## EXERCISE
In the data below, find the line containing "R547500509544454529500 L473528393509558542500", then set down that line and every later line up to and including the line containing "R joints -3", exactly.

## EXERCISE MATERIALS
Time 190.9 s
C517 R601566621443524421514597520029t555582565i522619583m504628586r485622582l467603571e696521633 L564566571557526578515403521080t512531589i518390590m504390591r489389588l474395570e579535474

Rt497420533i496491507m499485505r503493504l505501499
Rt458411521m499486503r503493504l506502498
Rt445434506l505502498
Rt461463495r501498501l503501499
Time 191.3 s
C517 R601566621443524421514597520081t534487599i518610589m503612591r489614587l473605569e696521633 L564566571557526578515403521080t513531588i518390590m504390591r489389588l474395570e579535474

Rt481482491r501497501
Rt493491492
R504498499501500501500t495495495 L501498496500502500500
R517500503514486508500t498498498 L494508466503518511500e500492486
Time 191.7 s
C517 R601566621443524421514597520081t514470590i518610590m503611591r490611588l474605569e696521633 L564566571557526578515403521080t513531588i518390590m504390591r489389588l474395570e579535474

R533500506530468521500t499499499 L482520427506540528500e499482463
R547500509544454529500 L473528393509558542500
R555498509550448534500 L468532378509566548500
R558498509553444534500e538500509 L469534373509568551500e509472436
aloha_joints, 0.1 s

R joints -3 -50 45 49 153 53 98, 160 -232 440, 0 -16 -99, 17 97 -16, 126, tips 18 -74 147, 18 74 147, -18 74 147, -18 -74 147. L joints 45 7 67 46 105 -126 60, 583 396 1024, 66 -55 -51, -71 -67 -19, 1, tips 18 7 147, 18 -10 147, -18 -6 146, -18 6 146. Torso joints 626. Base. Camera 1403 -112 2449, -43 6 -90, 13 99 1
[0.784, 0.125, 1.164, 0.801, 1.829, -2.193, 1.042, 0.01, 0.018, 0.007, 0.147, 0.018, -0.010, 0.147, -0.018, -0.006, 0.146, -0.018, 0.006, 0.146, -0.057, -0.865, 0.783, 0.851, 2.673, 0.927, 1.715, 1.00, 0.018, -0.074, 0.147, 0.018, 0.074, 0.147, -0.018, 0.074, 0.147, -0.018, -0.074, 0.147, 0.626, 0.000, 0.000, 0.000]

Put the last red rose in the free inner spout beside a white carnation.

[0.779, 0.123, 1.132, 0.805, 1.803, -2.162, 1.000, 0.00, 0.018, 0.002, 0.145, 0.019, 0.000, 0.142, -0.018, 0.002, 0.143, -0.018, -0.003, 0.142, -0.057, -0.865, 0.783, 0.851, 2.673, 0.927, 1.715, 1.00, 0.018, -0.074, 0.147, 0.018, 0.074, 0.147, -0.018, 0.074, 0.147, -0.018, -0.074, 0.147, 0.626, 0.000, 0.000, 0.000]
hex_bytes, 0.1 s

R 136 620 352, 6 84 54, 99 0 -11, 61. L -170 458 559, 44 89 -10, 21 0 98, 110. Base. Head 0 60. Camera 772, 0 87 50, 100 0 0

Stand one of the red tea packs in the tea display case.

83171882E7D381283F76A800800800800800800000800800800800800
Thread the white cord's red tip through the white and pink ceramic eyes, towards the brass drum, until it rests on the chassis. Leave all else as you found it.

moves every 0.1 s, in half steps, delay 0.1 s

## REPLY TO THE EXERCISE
R547500509544454529500 L473528393509558542500
R555498509550448534500 L468532378509566548500
R558498509553444534500e538500509 L469534373509568551500e509472436
aloha_joints, 0.1 s

R joints -3 -50 45 49 153 53 98, 160 -232 440, 0 -16 -99, 17 97 -16, 126, tips 18 -74 147, 18 74 147, -18 74 147, -18 -74 147. L joints 45 7 67 46 105 -126 60, 583 396 1024, 66 -55 -51, -71 -67 -19, 1, tips 18 7 147, 18 -10 147, -18 -6 146, -18 6 146. Torso joints 626. Base. Camera 1403 -112 2449, -43 6 -90, 13 99 1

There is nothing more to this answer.